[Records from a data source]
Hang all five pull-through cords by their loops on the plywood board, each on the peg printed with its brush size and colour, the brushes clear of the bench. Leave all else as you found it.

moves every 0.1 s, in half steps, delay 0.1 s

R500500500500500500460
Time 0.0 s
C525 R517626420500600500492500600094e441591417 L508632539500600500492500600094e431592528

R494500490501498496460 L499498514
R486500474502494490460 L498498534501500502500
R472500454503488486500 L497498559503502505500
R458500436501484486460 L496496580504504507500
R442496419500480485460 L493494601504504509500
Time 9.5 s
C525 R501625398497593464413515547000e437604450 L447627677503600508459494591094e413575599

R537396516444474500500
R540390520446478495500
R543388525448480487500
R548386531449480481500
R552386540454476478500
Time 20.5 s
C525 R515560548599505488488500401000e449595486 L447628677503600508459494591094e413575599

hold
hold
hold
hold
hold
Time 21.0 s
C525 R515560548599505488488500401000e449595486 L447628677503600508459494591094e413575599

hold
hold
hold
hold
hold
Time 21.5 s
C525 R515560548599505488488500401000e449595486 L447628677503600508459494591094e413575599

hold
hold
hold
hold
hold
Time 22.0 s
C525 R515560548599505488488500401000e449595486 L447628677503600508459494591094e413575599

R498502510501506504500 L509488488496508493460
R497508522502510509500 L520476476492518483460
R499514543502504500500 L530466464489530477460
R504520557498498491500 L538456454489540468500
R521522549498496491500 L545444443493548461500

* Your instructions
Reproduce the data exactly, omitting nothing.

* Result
Hang all five pull-through cords by their loops on the plywood board, each on the peg printed with its brush size and colour, the brushes clear of the bench. Leave all else as you found it.

moves every 0.1 s, in half steps, delay 0.1 s

R500500500500500500460
Time 0.0 s
C525 R517626420500600500492500600094e441591417 L508632539500600500492500600094e431592528

R494500490501498496460 L499498514
R486500474502494490460 L498498534501500502500
R472500454503488486500 L497498559503502505500
R458500436501484486460 L496496580504504507500
R442496419500480485460 L493494601504504509500
Time 9.5 s
C525 R501625398497593464413515547000e437604450 L447627677503600508459494591094e413575599

R537396516444474500500
R540390520446478495500
R543388525448480487500
R548386531449480481500
R552386540454476478500
Time 20.5 s
C525 R515560548599505488488500401000e449595486 L447628677503600508459494591094e413575599

hold
hold
hold
hold
hold
Time 21.0 s
C525 R515560548599505488488500401000e449595486 L447628677503600508459494591094e413575599

hold
hold
hold
hold
hold
Time 21.5 s
C525 R515560548599505488488500401000e449595486 L447628677503600508459494591094e413575599

hold
hold
hold
hold
hold
Time 22.0 s
C525 R515560548599505488488500401000e449595486 L447628677503600508459494591094e413575599

R498502510501506504500 L509488488496508493460
R497508522502510509500 L520476476492518483460
R499514543502504500500 L530466464489530477460
R504520557498498491500 L538456454489540468500
R521522549498496491500 L545444443493548461500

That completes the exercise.